Absorption of Carbohydrates

  • Carbohydrates are absorbed as monosaccharides from the intestinal lumen.
  • Absorption relies on active transport and facilitative transport.
  • Active transport moves against a concentration gradient from low to high.
  • Facilitative transport moves with the concentration gradient from high to low.

Active Transport

  • The transport of glucose and galactose across the brush border membrane of mucosal cells relies on active transport.
  • Key features include energy requirement, specific transport proteins, and the presence of sodium ions.
  • A sodium-dependent glucose transporter (SGLT-1) binds both glucose and Na+ at separate sites, transporting them across the plasma membrane of the intestinal cell.
  • Sodium is transported down its concentration gradient (higher to lower), glucose then moves against its concentration gradient at the same time.
  • This active transport requires free energy from the hydrolysis of ATP, linked to a sodium pump that expels Na+ from the cell in exchange for K+.

Facilitative Transport

  • Fructose and mannose are transported across the brush border by a Na+-independent facilitative diffusion process, requiring a specific glucose transporter, GLUT-5.
  • Glucose and galactose can also use it if the concentration gradient is favorable.

Carbohydrate Transport

  • GLUT-2, a sodium-independent transporter, facilitates sugar transport out of mucosal cells into the portal circulation for delivery to the liver.

Carbohydrate Digestion in Ruminants

  • The majority of a ruminant’s diet includes cellulose, hemicellulose, and lignin.
  • Enzymes secreted by rumen microbes break down complex carbohydrates.
  • VFAs and gases are produced

Carbohydrate Digestion in Ruminants

  • Digestion occurs through microbial fermentation in the rumen.
  • Plant material is fermented into simple sugars.
  • Microbes utilize these simple sugars and produce waste products.
  • Waste includes gases, heat, and VFAs (volatile fatty acids).
  • Ratios depend on the kind of diet consumed.
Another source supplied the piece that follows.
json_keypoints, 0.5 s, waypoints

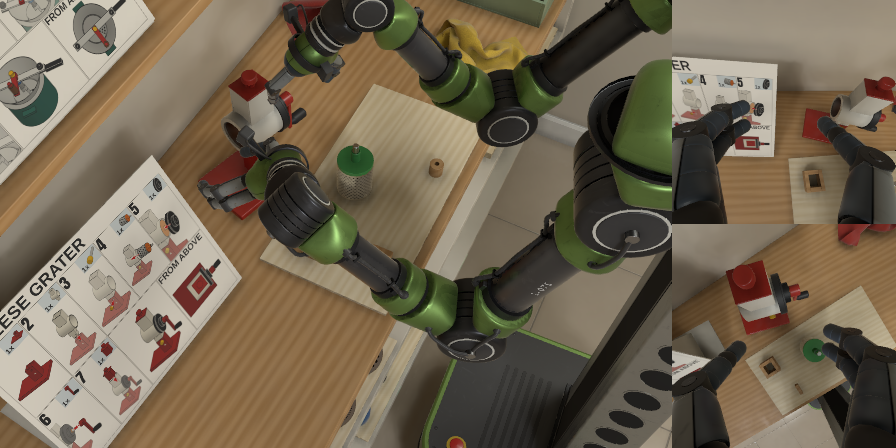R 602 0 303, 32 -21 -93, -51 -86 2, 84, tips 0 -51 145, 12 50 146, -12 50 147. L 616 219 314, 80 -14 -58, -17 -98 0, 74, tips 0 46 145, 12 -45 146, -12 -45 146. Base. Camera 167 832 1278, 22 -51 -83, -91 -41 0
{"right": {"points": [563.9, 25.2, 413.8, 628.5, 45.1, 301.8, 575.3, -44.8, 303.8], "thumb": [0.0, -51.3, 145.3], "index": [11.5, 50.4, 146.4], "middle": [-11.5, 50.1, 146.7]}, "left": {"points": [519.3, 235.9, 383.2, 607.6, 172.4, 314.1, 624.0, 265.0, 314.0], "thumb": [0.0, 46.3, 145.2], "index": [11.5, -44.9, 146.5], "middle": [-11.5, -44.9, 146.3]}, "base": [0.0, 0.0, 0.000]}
Composition of VFAs in the Rumen

  • Acetic acid: 60-70%
  • Propionic acid: 15-20%
  • Butyric acid: 10-15%

Compostition of Gases in the Rumen

  • Carbon dioxide: 76%
  • Methane: 22%
  • Hydrogen: 2%
  • Small amounts of oxygen and nitrogen from ingested air.
  • VFAs get absorbed straight from the rumen, reticulum, and abomasum.

Microbial Populations

  • Cellulolytic bacteria ferment plant fiber, particularly cellulose, producing cellulase.
  • Acetate with some propionate is their main product
  • They thrive at pH 6-7 and are most common in animals fed roughage diets.
  • Pectinolytic bacteria ferment pectins.
  • Hemicellulolytic bacteria ferment hemicellulose.
  • Amyolytic bacteria digest starches and sugars, preferring pH 5-6.
  • They produce mainly propionate but sometimes lactate.
  • This bacteria predominates in animals fed grain diets.
  • Rapid changes to grain diets can cause lactic acidosis and rapidly decrease pH.
  • An example is Streptococcus bovis.
  • Ureolytic bacteria will ferment urea
  • Proteolytic bacteria breaks down proteins

The Small Intestine

  • Secretes digestive enzymes, receives digestive secretions from the pancreas and liver, and further digests carbohydrates.
  • It also absorbs water, minerals, amino acids, glucose, and fatty acids.

The Large Intestine

  • Also known as the Caecum
  • The bacterial population ferments unabsorbed products of digestion.
  • It absorbs water and VFA, and forms faeces.